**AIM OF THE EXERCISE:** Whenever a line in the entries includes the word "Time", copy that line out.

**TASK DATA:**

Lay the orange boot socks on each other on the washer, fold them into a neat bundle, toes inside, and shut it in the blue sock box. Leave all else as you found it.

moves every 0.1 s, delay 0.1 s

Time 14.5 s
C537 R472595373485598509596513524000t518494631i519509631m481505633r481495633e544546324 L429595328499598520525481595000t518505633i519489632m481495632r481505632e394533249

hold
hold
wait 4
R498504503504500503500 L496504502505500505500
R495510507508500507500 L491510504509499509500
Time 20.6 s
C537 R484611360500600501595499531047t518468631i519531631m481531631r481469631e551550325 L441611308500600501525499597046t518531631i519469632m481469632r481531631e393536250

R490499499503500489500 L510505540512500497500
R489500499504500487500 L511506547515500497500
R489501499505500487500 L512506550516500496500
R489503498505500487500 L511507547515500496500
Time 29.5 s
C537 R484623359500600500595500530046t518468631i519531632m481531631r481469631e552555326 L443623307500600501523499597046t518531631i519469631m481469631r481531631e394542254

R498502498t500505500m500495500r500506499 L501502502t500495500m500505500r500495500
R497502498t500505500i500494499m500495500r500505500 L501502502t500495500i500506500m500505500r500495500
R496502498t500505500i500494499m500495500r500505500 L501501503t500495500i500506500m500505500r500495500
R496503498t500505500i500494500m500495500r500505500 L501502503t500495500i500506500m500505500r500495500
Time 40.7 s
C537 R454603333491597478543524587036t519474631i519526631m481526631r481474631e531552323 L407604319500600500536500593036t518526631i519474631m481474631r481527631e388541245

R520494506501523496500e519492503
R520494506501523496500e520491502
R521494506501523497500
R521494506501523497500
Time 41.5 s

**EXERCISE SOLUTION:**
Time 14.5 s
Time 20.6 s
Time 29.5 s
Time 40.7 s
Time 41.5 s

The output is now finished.